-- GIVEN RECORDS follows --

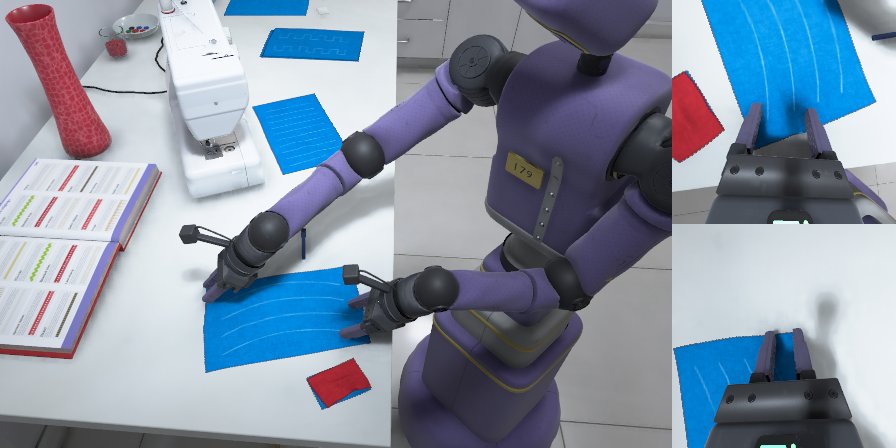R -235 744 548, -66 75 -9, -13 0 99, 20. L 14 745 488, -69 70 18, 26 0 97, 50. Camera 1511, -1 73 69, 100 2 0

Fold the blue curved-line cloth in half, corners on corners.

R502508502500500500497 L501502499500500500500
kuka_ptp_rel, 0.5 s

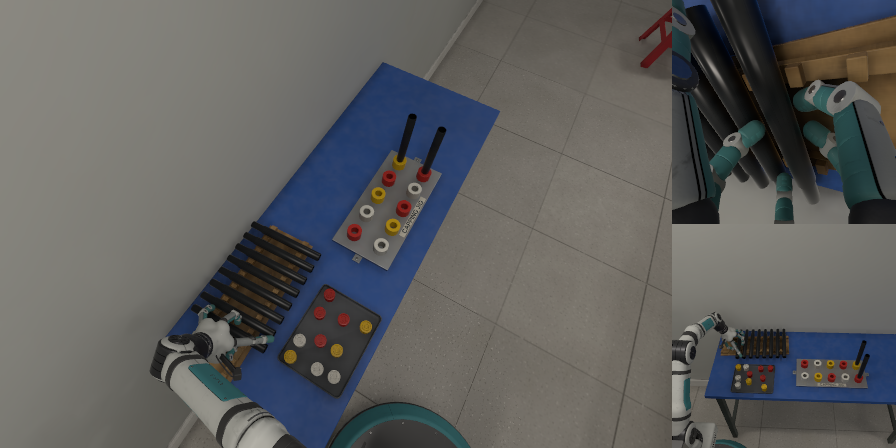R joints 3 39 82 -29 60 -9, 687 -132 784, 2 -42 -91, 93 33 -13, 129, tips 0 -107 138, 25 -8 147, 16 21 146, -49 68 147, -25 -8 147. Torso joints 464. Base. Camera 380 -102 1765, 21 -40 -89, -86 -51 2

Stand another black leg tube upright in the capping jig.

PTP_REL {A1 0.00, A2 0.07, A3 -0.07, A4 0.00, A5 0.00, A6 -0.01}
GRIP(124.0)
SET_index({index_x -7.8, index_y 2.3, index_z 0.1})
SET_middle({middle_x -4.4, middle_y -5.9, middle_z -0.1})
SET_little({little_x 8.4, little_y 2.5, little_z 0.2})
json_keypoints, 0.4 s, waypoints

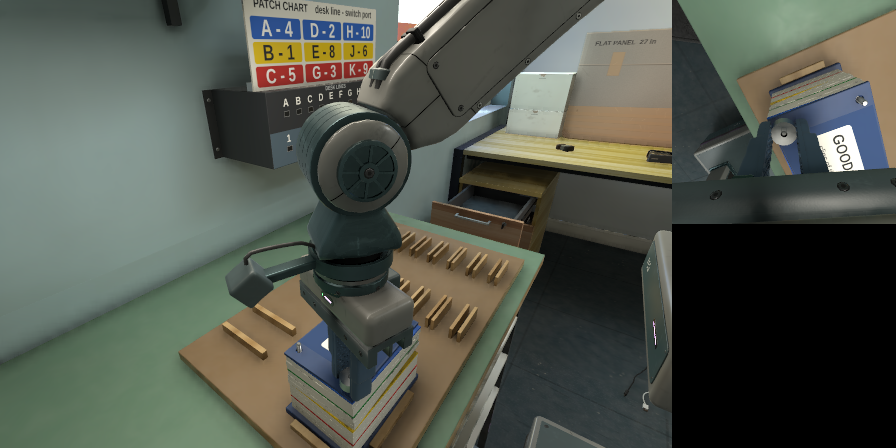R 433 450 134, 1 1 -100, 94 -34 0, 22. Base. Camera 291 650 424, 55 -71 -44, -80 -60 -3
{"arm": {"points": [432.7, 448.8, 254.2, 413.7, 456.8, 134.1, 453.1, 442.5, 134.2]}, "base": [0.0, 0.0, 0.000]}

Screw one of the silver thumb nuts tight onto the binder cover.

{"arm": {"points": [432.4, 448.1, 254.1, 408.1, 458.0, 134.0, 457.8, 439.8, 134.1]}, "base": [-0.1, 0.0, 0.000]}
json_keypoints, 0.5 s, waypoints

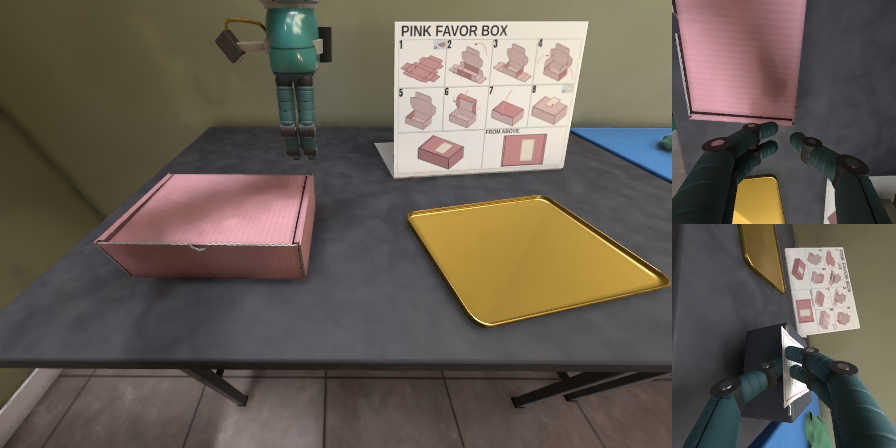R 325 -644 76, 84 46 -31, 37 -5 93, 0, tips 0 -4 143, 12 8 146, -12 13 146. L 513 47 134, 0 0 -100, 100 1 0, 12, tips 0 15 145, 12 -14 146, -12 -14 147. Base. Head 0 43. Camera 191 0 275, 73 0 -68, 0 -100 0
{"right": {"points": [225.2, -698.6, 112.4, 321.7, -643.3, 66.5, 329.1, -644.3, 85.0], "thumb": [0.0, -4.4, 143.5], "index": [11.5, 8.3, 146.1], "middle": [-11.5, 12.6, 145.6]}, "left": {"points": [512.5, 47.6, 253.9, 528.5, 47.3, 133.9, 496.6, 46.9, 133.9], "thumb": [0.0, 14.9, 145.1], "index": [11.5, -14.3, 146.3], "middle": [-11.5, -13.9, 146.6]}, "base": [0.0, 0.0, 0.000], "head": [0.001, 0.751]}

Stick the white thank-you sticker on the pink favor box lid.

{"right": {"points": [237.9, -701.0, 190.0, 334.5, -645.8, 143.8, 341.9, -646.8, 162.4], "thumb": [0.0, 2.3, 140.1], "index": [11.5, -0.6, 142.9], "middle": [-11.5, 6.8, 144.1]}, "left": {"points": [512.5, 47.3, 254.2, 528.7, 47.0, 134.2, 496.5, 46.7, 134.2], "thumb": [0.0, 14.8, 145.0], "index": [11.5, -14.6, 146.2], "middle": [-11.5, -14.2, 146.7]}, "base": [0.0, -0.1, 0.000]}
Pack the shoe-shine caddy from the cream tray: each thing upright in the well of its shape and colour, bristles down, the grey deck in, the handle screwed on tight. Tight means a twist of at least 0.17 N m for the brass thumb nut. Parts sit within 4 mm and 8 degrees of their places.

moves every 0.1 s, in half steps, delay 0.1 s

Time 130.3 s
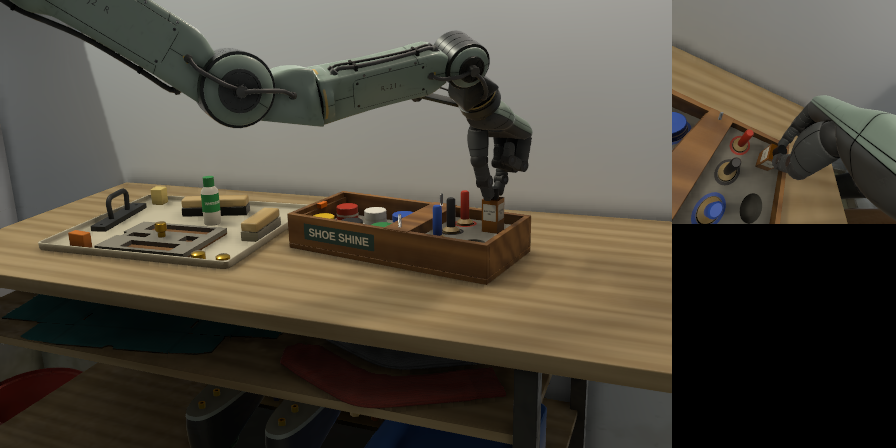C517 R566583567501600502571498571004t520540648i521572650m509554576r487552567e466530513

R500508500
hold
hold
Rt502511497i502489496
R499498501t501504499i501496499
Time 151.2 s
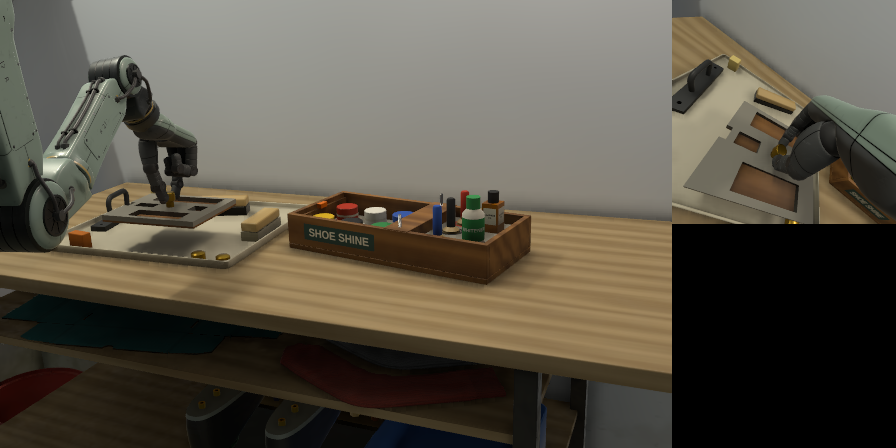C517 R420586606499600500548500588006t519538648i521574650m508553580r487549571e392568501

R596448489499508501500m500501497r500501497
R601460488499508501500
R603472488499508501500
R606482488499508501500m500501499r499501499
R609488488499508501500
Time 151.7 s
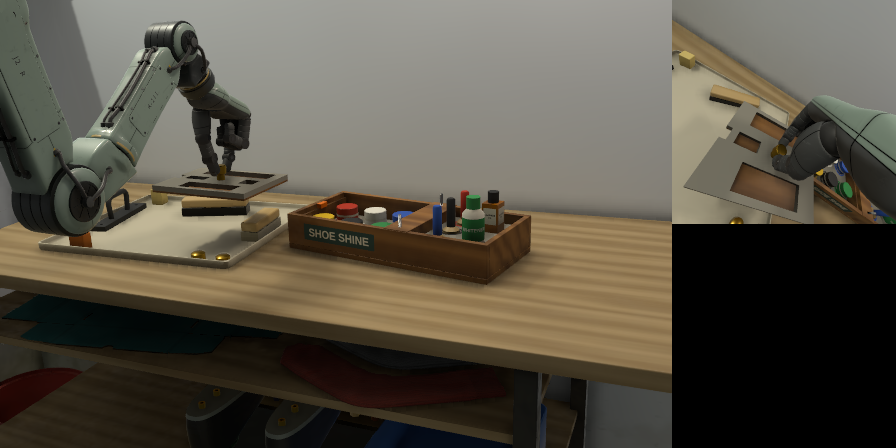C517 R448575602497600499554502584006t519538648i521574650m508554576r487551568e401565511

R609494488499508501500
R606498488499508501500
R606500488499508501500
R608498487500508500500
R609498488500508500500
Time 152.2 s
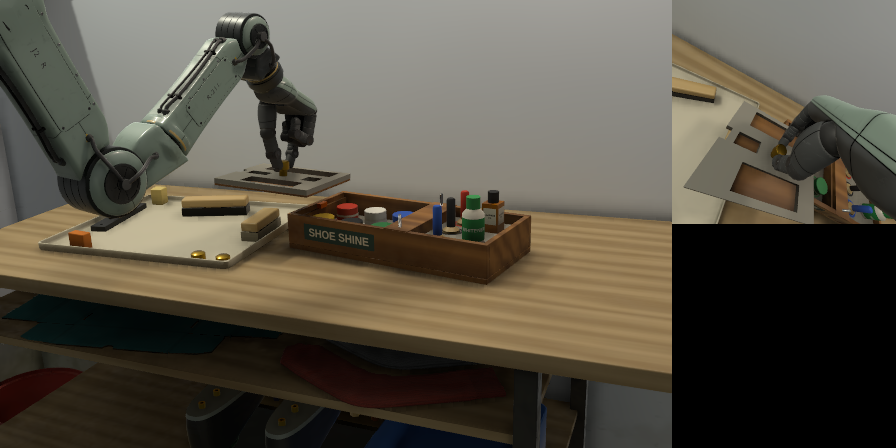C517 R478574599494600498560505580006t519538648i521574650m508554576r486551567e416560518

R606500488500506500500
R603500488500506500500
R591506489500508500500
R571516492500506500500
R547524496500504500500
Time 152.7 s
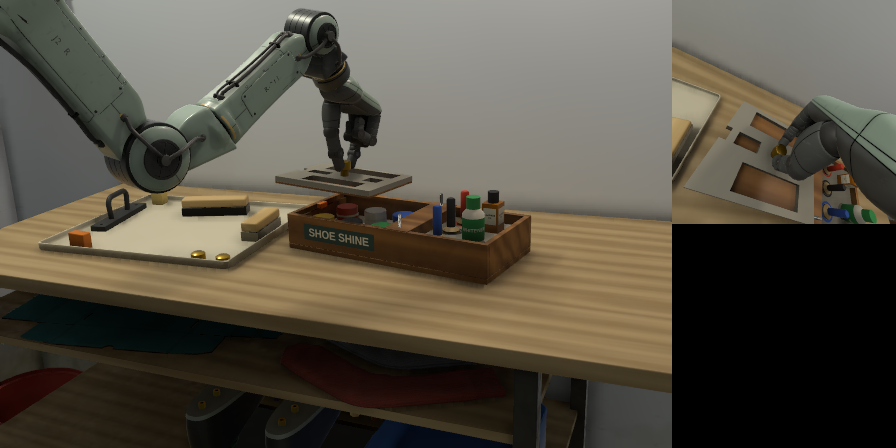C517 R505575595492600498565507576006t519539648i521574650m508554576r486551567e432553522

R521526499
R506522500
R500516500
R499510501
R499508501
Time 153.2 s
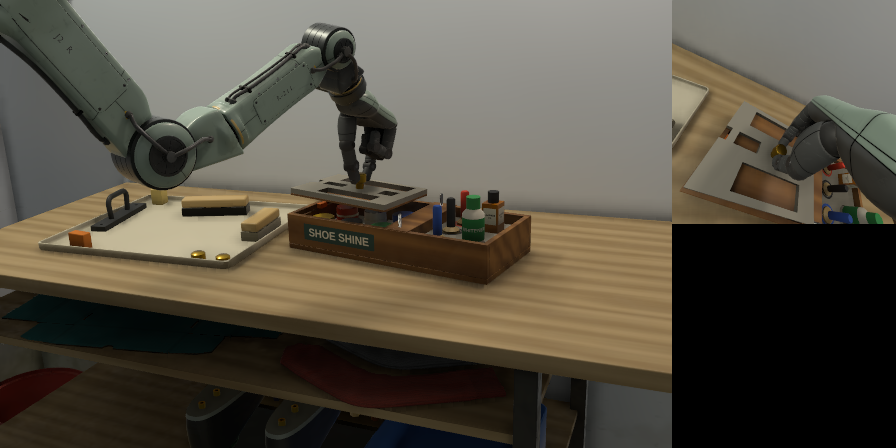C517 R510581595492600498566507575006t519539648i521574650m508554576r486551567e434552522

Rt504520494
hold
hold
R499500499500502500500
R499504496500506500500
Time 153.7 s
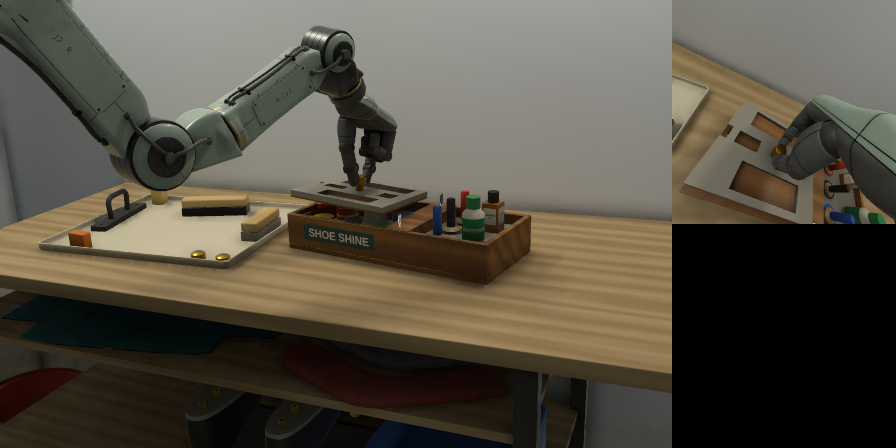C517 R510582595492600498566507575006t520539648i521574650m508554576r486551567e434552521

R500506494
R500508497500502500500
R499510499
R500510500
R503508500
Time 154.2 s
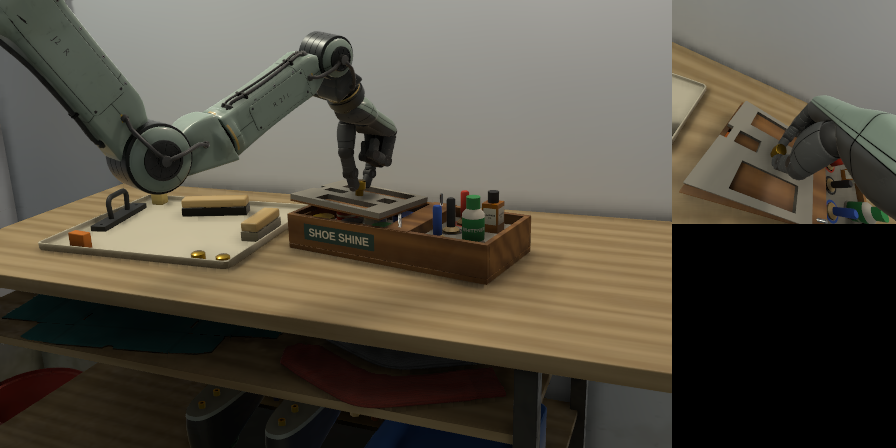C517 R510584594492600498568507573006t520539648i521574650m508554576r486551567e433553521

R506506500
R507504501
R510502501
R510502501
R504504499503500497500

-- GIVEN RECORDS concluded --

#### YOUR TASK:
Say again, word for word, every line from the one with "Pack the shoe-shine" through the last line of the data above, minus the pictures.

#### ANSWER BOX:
Pack the shoe-shine caddy from the cream tray: each thing upright in the well of its shape and colour, bristles down, the grey deck in, the handle screwed on tight. Tight means a twist of at least 0.17 N m for the brass thumb nut. Parts sit within 4 mm and 8 degrees of their places.

moves every 0.1 s, in half steps, delay 0.1 s

Time 130.3 s
C517 R566583567501600502571498571004t520540648i521572650m509554576r487552567e466530513

R500508500
hold
hold
Rt502511497i502489496
R499498501t501504499i501496499
Time 151.2 s
C517 R420586606499600500548500588006t519538648i521574650m508553580r487549571e392568501

R596448489499508501500m500501497r500501497
R601460488499508501500
R603472488499508501500
R606482488499508501500m500501499r499501499
R609488488499508501500
Time 151.7 s
C517 R448575602497600499554502584006t519538648i521574650m508554576r487551568e401565511

R609494488499508501500
R606498488499508501500
R606500488499508501500
R608498487500508500500
R609498488500508500500
Time 152.2 s
C517 R478574599494600498560505580006t519538648i521574650m508554576r486551567e416560518

R606500488500506500500
R603500488500506500500
R591506489500508500500
R571516492500506500500
R547524496500504500500
Time 152.7 s
C517 R505575595492600498565507576006t519539648i521574650m508554576r486551567e432553522

R521526499
R506522500
R500516500
R499510501
R499508501
Time 153.2 s
C517 R510581595492600498566507575006t519539648i521574650m508554576r486551567e434552522

Rt504520494
hold
hold
R499500499500502500500
R499504496500506500500
Time 153.7 s
C517 R510582595492600498566507575006t520539648i521574650m508554576r486551567e434552521

R500506494
R500508497500502500500
R499510499
R500510500
R503508500
Time 154.2 s
C517 R510584594492600498568507573006t520539648i521574650m508554576r486551567e433553521

R506506500
R507504501
R510502501
R510502501
R504504499503500497500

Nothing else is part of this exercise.